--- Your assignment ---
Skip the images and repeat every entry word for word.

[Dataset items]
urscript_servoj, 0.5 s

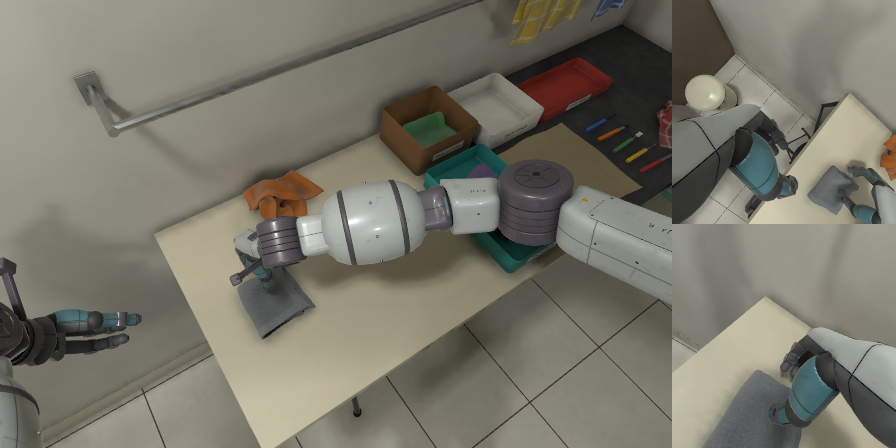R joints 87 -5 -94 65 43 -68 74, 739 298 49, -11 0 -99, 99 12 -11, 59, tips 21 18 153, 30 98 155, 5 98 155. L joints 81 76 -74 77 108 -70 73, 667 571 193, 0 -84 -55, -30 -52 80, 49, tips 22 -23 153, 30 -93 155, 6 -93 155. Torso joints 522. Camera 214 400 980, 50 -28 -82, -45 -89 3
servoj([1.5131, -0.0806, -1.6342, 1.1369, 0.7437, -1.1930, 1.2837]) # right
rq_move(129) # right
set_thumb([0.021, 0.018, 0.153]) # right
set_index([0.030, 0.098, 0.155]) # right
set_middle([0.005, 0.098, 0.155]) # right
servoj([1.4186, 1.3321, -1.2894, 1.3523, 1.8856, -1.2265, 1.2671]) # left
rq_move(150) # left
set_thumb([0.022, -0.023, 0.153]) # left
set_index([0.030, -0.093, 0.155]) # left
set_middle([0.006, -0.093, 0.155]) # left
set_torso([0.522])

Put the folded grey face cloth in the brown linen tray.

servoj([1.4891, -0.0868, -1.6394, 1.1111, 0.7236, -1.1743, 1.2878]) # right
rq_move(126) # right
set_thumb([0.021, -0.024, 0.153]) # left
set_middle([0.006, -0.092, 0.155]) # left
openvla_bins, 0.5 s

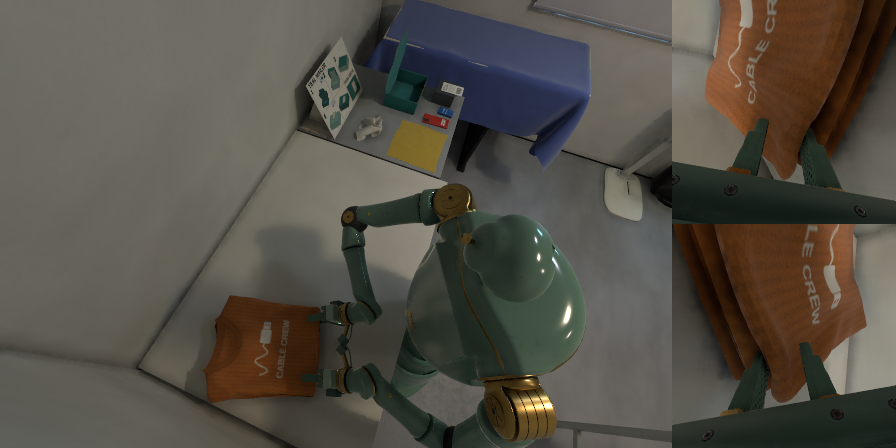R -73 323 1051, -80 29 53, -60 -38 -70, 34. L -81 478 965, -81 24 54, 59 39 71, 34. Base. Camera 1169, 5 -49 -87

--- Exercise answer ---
urscript_servoj, 0.5 s

R joints 87 -5 -94 65 43 -68 74, 739 298 49, -11 0 -99, 99 12 -11, 59, tips 21 18 153, 30 98 155, 5 98 155. L joints 81 76 -74 77 108 -70 73, 667 571 193, 0 -84 -55, -30 -52 80, 49, tips 22 -23 153, 30 -93 155, 6 -93 155. Torso joints 522. Camera 214 400 980, 50 -28 -82, -45 -89 3
servoj([1.5131, -0.0806, -1.6342, 1.1369, 0.7437, -1.1930, 1.2837]) # right
rq_move(129) # right
set_thumb([0.021, 0.018, 0.153]) # right
set_index([0.030, 0.098, 0.155]) # right
set_middle([0.005, 0.098, 0.155]) # right
servoj([1.4186, 1.3321, -1.2894, 1.3523, 1.8856, -1.2265, 1.2671]) # left
rq_move(150) # left
set_thumb([0.022, -0.023, 0.153]) # left
set_index([0.030, -0.093, 0.155]) # left
set_middle([0.006, -0.093, 0.155]) # left
set_torso([0.522])

Put the folded grey face cloth in the brown linen tray.

servoj([1.4891, -0.0868, -1.6394, 1.1111, 0.7236, -1.1743, 1.2878]) # right
rq_move(126) # right
set_thumb([0.021, -0.024, 0.153]) # left
set_middle([0.006, -0.092, 0.155]) # left
openvla_bins, 0.5 s

R -73 323 1051, -80 29 53, -60 -38 -70, 34. L -81 478 965, -81 24 54, 59 39 71, 34. Base. Camera 1169, 5 -49 -87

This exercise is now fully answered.